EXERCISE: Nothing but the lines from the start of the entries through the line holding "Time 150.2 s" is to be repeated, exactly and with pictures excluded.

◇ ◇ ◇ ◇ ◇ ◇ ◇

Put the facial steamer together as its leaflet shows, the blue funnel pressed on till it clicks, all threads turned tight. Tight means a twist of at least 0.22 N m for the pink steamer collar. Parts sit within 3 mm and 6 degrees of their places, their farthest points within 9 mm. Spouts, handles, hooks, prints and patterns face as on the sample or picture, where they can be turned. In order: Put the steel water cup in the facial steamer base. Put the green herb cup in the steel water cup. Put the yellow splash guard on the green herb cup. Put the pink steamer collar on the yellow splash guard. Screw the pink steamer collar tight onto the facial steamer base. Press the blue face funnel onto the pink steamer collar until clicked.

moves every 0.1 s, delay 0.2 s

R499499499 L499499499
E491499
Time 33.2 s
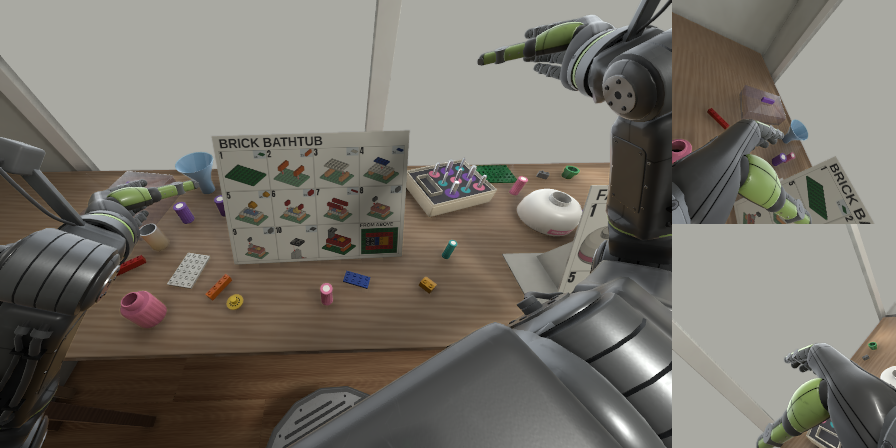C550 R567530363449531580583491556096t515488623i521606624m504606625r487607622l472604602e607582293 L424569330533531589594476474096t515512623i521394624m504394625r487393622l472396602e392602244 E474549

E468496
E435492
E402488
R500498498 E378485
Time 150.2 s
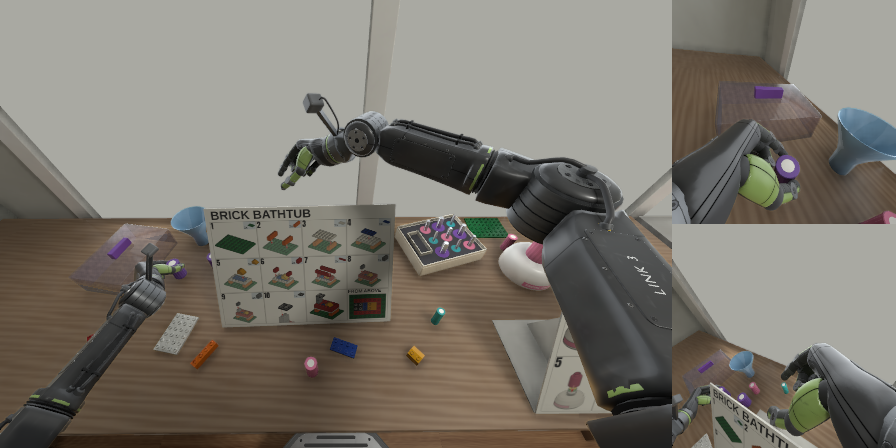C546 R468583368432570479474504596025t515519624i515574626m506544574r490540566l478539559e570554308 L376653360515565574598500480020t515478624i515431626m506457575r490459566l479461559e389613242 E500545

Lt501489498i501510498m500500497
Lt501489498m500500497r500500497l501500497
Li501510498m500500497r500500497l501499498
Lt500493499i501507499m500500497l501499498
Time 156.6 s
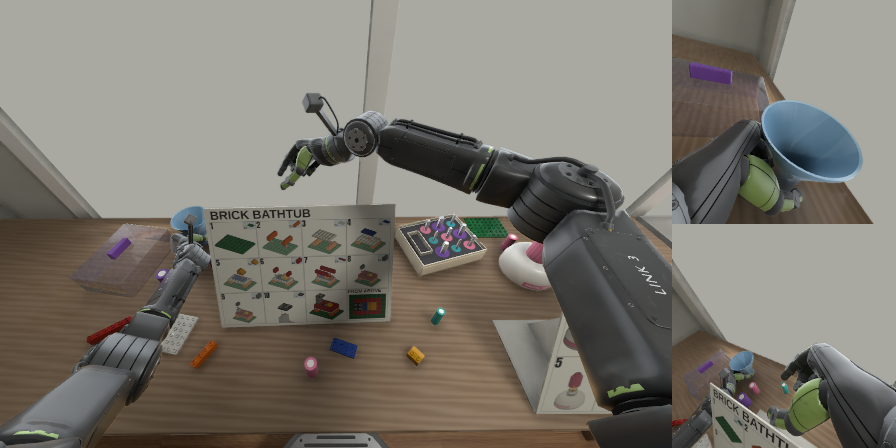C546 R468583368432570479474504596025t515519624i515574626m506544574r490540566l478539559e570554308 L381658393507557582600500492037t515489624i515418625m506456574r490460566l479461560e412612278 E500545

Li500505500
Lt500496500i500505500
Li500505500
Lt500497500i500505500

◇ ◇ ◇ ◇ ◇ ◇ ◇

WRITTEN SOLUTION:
Put the facial steamer together as its leaflet shows, the blue funnel pressed on till it clicks, all threads turned tight. Tight means a twist of at least 0.22 N m for the pink steamer collar. Parts sit within 3 mm and 6 degrees of their places, their farthest points within 9 mm. Spouts, handles, hooks, prints and patterns face as on the sample or picture, where they can be turned. In order: Put the steel water cup in the facial steamer base. Put the green herb cup in the steel water cup. Put the yellow splash guard on the green herb cup. Put the pink steamer collar on the yellow splash guard. Screw the pink steamer collar tight onto the facial steamer base. Press the blue face funnel onto the pink steamer collar until clicked.

moves every 0.1 s, delay 0.2 s

R499499499 L499499499
E491499
Time 33.2 s
C550 R567530363449531580583491556096t515488623i521606624m504606625r487607622l472604602e607582293 L424569330533531589594476474096t515512623i521394624m504394625r487393622l472396602e392602244 E474549

E468496
E435492
E402488
R500498498 E378485
Time 150.2 s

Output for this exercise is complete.